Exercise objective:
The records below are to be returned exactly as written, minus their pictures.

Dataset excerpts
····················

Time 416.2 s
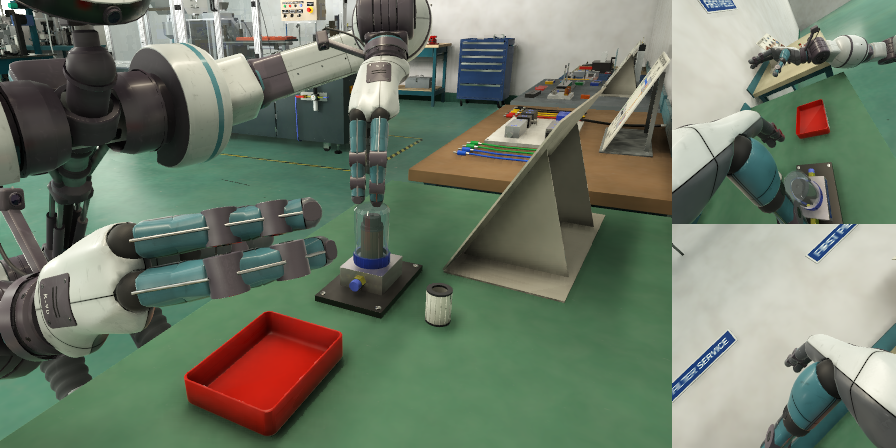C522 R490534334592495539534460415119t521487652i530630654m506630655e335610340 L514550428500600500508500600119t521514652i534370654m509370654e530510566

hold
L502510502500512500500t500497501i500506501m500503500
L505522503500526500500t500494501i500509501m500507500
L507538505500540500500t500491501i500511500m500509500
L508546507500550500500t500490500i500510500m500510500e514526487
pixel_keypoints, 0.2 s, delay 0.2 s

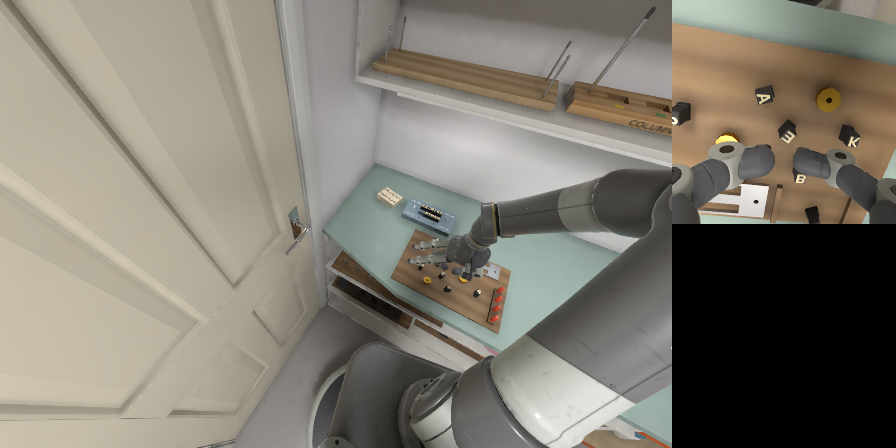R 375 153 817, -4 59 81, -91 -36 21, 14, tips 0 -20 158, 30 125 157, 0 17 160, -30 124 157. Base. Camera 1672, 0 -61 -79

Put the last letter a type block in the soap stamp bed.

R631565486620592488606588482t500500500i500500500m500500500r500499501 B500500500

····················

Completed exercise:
Time 416.2 s
C522 R490534334592495539534460415119t521487652i530630654m506630655e335610340 L514550428500600500508500600119t521514652i534370654m509370654e530510566

hold
L502510502500512500500t500497501i500506501m500503500
L505522503500526500500t500494501i500509501m500507500
L507538505500540500500t500491501i500511500m500509500
L508546507500550500500t500490500i500510500m500510500e514526487
pixel_keypoints, 0.2 s, delay 0.2 s

R 375 153 817, -4 59 81, -91 -36 21, 14, tips 0 -20 158, 30 125 157, 0 17 160, -30 124 157. Base. Camera 1672, 0 -61 -79

Put the last letter a type block in the soap stamp bed.

R631565486620592488606588482t500500500i500500500m500500500r500499501 B500500500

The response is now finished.